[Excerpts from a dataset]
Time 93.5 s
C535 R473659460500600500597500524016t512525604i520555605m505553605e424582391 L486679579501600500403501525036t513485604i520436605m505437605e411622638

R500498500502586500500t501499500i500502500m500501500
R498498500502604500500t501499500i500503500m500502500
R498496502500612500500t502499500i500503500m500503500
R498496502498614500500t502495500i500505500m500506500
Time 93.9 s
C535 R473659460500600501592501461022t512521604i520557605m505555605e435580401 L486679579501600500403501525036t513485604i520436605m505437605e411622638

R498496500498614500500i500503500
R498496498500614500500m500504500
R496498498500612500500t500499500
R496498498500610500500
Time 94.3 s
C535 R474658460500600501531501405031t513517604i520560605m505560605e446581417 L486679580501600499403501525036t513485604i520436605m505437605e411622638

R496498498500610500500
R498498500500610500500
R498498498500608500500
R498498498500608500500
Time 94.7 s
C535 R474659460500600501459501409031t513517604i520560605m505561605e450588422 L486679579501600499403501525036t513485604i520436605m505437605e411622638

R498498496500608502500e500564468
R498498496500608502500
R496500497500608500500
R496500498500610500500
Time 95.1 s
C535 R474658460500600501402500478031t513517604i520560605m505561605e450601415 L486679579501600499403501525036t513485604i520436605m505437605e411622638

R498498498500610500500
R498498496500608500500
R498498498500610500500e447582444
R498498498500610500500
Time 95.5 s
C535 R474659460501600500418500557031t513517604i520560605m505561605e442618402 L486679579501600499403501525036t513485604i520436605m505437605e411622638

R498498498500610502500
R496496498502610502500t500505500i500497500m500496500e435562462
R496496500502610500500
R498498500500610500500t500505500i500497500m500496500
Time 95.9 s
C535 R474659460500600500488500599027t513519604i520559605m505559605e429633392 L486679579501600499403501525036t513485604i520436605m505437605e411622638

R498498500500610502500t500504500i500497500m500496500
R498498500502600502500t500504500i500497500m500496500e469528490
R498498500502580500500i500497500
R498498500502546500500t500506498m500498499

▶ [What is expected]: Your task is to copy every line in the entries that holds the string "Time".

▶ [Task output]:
Time 93.5 s
Time 93.9 s
Time 94.3 s
Time 94.7 s
Time 95.1 s
Time 95.5 s
Time 95.9 s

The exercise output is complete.